Titan’s organic aerosols are formed in the ionosphere, a layer ionized by solar VUV photons and energetic particles from the magnetosphere of Saturn, forming a natural N2-CH4-H2 plasma.

Previous works showed some chemical evolution processes: VUV photons slightly alter the aerosols nitrile bands, hydrogen atoms tend to hydrogenate their surface and carbon-containing species participate to the growth of the aerosols.

This work investigates the effect of the other plasma species, namely the N2-H2 derived ions, radicals and excited states. Industrial plasmas often use N2-H2 discharges to form ammonia-based fertilizers, for metal nitriding, and to erode organic surfaces. Consequently, these are likely to affect Titan’s organic aerosols. We therefore developed the THETIS experiment to study the interactions between analogues of Titan’s aerosols (tholins) and the erosive N2-H2 plasma species found in Titan’s ionosphere.

Following a first paper on the evolution of the solid phase by Scanning Electron Microscopy and IR transmission spectroscopy (Chatain et al., Icarus, 2020), this paper focuses on evolution of the gas phase composition, by neutral and ion mass spectrometry. Newly formed HCN, NH3-CN and C2N2 are extracted from the tholins as well as some other carbon-containing species and their derived ions. On the other hand, the production of ammonia strongly decreases, probably because the H, NH and N radicals are rather used for the production of HCN at the surface of tholins.

Heterogeneous processes are suggested: chemical processes induced by radicals at the surface would modify and weaken the tholin structure, while ion sputtering would desorb small molecules and highly unsaturated ions. The effect of plasma erosion on aerosols in Titan’s ionosphere could therefore lead to the formation of CN bonds in the aerosol structure and the production of HCN or R-CN species in the gas phase.

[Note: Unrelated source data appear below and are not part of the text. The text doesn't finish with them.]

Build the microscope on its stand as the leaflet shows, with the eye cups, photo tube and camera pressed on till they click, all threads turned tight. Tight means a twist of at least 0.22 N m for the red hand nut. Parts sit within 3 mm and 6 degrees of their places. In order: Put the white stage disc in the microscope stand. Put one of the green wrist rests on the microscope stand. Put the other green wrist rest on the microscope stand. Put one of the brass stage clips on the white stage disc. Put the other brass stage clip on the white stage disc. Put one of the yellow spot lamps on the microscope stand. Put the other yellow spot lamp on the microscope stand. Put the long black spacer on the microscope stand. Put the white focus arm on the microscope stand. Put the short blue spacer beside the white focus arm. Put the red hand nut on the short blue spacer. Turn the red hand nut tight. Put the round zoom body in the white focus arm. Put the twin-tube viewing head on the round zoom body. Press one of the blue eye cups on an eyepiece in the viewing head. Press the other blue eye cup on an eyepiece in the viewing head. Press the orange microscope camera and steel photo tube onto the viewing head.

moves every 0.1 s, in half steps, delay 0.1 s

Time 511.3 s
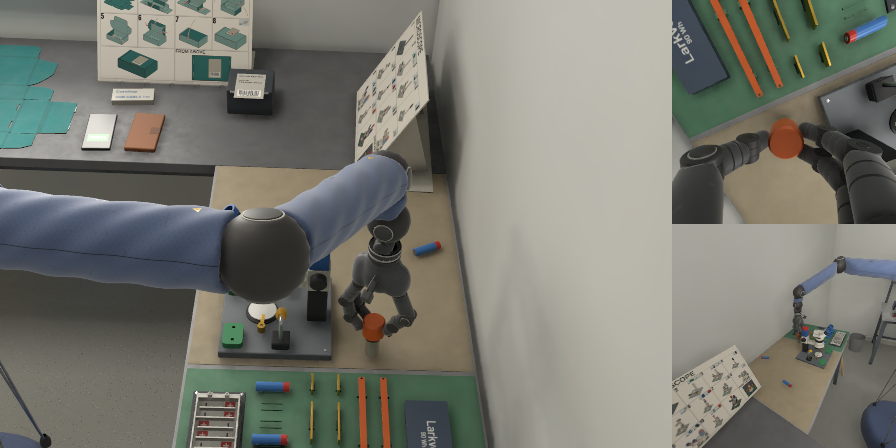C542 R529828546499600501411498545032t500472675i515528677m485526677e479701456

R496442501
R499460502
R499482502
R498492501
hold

Audrey Chatain, Nathalie Carrasco, Ludovic Vettier, Olivier Guaitella

Comments: This paper has been accepted in Icarus (February 2023). The current version in arXiv is the submitted version
Subjects: Earth and Planetary Astrophysics (astro-ph.EP); Plasma Physics (physics.plasm-ph); Space Physics (physics.space-ph)
Cite as: arXiv:2303.00062 [astro-ph.EP] (or arXiv:2303.00062v1 [astro-ph.EP] for this version)
Submission history
From: Audrey Chatain Dr
[v1] Tue, 28 Feb 2023 20:05:58 UTC (3,012 KB)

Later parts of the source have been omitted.